In summary, North Korea is capable of carrying out its threat to restart the Yongbyon plutonium production facilities; however, it is limited to adding roughly one bomb per year to its small arsenal of nuclear weapons. The greatest threat of a restart is that it may embolden Pyongyang to test another weapon in order to improve its arsenal’s sophistication or that it would give it an additional incentive to link up with Iran in a troublesome alliance of nuclear and missile technology cooperation–an action that could further endanger Northeast Asia and the Middle East.

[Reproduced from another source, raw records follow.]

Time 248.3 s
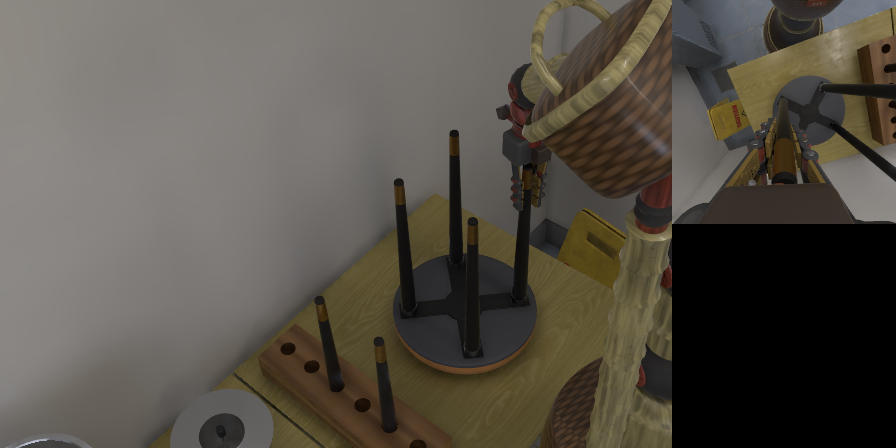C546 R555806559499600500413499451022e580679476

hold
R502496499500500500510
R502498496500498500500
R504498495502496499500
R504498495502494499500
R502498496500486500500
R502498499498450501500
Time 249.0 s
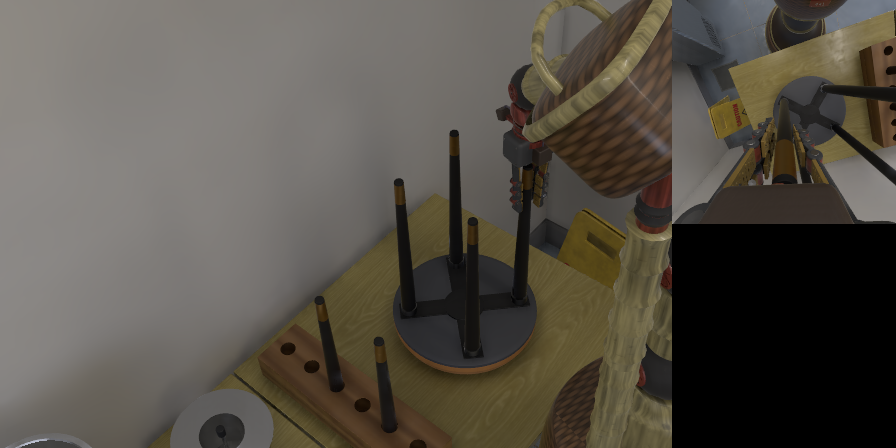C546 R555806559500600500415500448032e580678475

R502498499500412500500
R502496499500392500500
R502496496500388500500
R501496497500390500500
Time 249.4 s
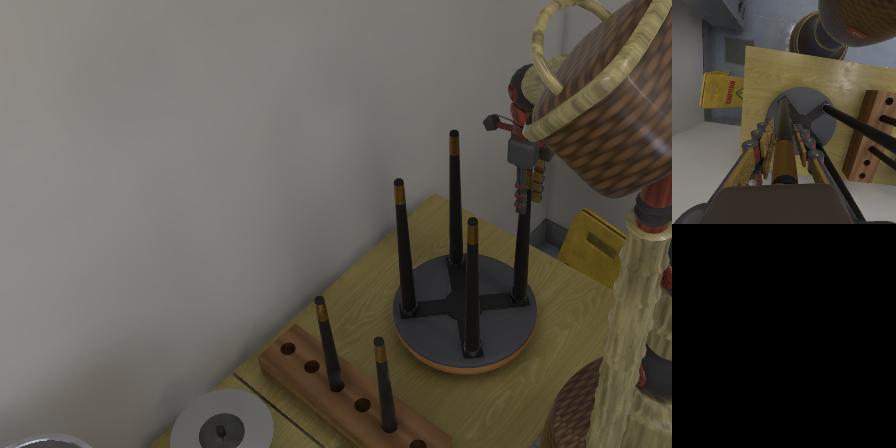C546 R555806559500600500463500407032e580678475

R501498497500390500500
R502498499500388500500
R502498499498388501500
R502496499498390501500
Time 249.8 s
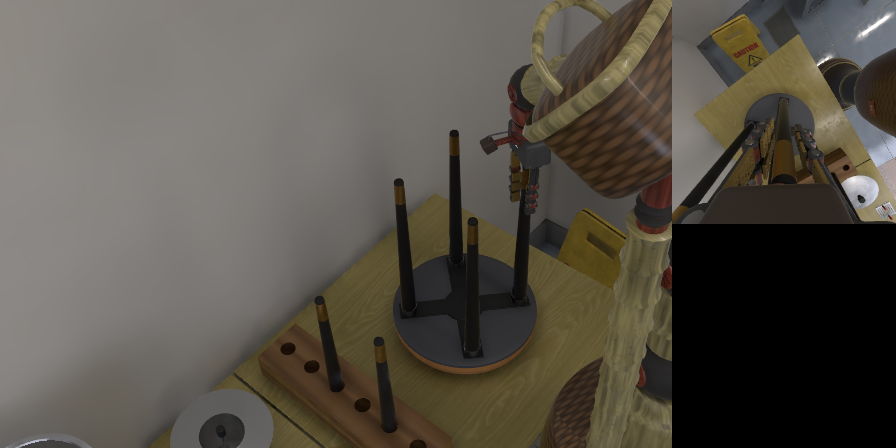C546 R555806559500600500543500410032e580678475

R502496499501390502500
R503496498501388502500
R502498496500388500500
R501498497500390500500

1There is significant confusion over the North Korean plutonium declaration. North Korean officials told me in February 2008 that they declared 30 kilograms of plutonium to American officials in November 2007. It was subsequently reported that 26 kilograms had been “weaponized.” Pyongyang apparently claimed that only 2 kilograms were used for its 2006 nuclear test and 2 kilograms were held up in the reprocessing plant. The roughly 38 kilograms subsequently reported is believed to include the 8 kilograms in the current batch of 8,000 spent fuel rods.